INTEGRATION INITIATIVES: EARLY EXCELLENCE
- The Early Excellence Centre pilot programme provides clear and pioneering evidence of how models of integrated services for children and families might be developed across the UK over time. The high quality of provision in these Centres provides strong models of good practice in integration which were being disseminated nationally, and internationally. Early evidence on the effectiveness of this programme also indicates the cost effectiveness of this policy strategy.[48] Dr Margy Whalley, the Director of the Pen Green Research, Training and Development Centre in Corby, told the Sub-committee that, for her, improving the quality of Early Years training would be about "re-conceptualising early years education and care as being about learning in a much wider sense. It is going to be about learning for little children and it is recognising that learning begins at birth, it does not begin at three. It is about learning for the parents and staff whatever their starting point. It is not a narrow view of education, it is a very broad view of education, and it is about taking on board parents as equal and active partners in that from the very beginning".[49]
- Ms Margaret Hodge, the Parliamentary Under Secretary of State for Employment and Equal Opportunities, told the Sub-committee: "We are also involved in new ways of delivering services, trying to get an integrated service across care, education and health with the Sure Start Programme and the Early Excellence Programme, and there are some interesting and very positive results coming out of that work".[50]
- Dr Gillian Pugh was an enthusiastic advocate for Early Excellence Centres which
"can provide education and care from 8.30 am to 5.30 pm all the year round for all the children .... Not only are children provided for, but there is education and support too for parents .... Through support from health authority and social services, families have access to health visitors, clinical psychologists, speech therapist and social workers. This surely must be the service of the future. But to achieve it requires a great deal of 'joined up' working between local authorities, health authorities and voluntary organisations, and additional
mainstream funding to support the crucial work with parents".[51]
- As part of the one-stop shop support offered by Early Excellence Centres, parents can take courses to increase their parenting skills, their employability and their self confidence.[52] The initial evidence from the Early Excellence Centres is that they can address a range of needs and allow parents to develop their own abilities.[53]

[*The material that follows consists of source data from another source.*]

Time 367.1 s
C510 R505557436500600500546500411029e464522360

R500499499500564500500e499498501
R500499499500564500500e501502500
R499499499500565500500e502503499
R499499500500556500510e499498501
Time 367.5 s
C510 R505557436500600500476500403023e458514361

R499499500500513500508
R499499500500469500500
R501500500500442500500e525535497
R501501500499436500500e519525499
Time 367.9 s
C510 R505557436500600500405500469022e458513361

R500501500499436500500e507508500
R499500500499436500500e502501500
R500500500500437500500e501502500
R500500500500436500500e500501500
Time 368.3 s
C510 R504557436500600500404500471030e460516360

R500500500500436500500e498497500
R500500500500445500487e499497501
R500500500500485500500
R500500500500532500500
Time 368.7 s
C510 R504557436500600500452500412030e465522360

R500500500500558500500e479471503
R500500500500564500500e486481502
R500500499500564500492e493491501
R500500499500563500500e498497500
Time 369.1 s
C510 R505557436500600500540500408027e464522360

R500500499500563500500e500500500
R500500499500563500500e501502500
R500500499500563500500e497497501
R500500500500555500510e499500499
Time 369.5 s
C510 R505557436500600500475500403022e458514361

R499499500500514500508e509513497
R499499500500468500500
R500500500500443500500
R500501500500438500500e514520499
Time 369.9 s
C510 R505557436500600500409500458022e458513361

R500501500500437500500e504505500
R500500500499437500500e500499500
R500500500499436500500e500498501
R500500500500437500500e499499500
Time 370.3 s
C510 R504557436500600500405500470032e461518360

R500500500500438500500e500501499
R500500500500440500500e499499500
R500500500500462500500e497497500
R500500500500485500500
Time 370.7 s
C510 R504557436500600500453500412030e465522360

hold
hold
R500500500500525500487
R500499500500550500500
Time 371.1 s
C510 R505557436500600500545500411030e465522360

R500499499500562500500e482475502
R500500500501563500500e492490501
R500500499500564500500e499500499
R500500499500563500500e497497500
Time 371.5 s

- The delivery of integrated early childhood services in Early Excellence Centres brings considerable benefits in the form of cost savings from reduced spending on other services: for example, research suggests that for every £1 invested on integrated services, £8 is saved on alternative services. Early intervention for children with special needs leads to greater likelihood of the child being successfully integrated for compulsory education in mainstream school, a saving of some £7,000 per child-year.[54] Ms Hodge told the Sub-committee that these findings were very much in line with American experience.[55]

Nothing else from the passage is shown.